Purpose
The objective of this homework is for you to practice concepts learned in class and apply them to a real-case scenario. The concepts we will practice in this homework relate to difference-in-difference.
Guidelines
- Work will be independent.
- Submit your answers to gradescope (within Canvas).
- We encourage you to use the boxes, PDFs, JPGs, and PNGs are preferable over word documents or cvs. Recall you can always save something as a PDF. You can also “Screenshot” anything. You can do this in windows using the snipping tool or Windows+Shift+S. In Mac, you can do this by command+shift+4.
- Submit your do-file to gradescope (within Canvas).
- You will get points for correct answers. You will get points deducted if the answer contains more information that’s not necessary or if the answer contains incorrect statements among correct statements. In short, we are trying to incentivize students to use the least amount of characters while maximizing the accuracy of responses.
- Your responses should be professionally formatted and written.
- The due date is Monday May 1st, at 11:59 pm EDT.
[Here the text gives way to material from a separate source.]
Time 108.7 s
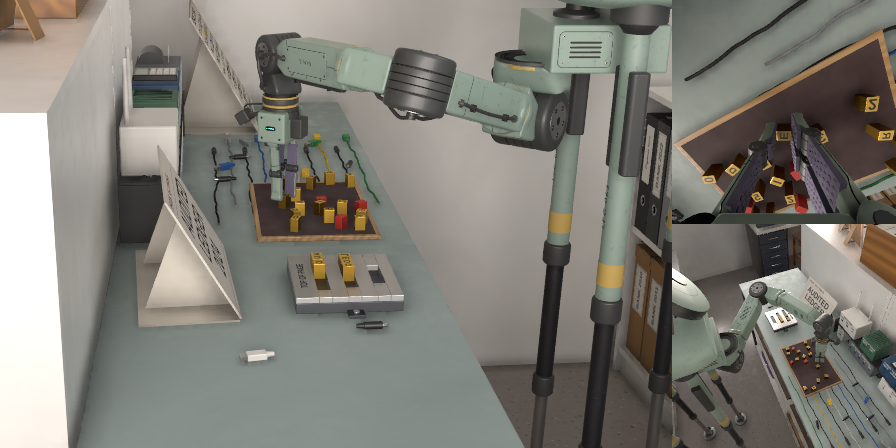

- Data can be found at https://www.dropbox.com/s/fosdbw9jbupbdbv/micro.dta?dl=0
Preamble
In this assignment you’ll study the Earned Income Tax Credit, one of the largest anti-poverty programs in the United States. The EITC provides more than $67 billion to more than 27 million Americans each year. The data for this exercise come from the Current Population Survey (CPS), which you can access online. The data provided is a cleaned version of the the CPS. This is an actual real dataset from a survey from the government. You will be using this data and a difference-in-difference design to understand the impact of EITC on women’s labor supply. Get acquainted with the basic structure of the EITC: What is the EITC? Who’s eligible? How much support can the beneficiaries receive? (The Tax Policy Center and the Center on Budget and Policy Priorities offer two good primers you can read. Jeffrey Liebman provides a more thorough history.)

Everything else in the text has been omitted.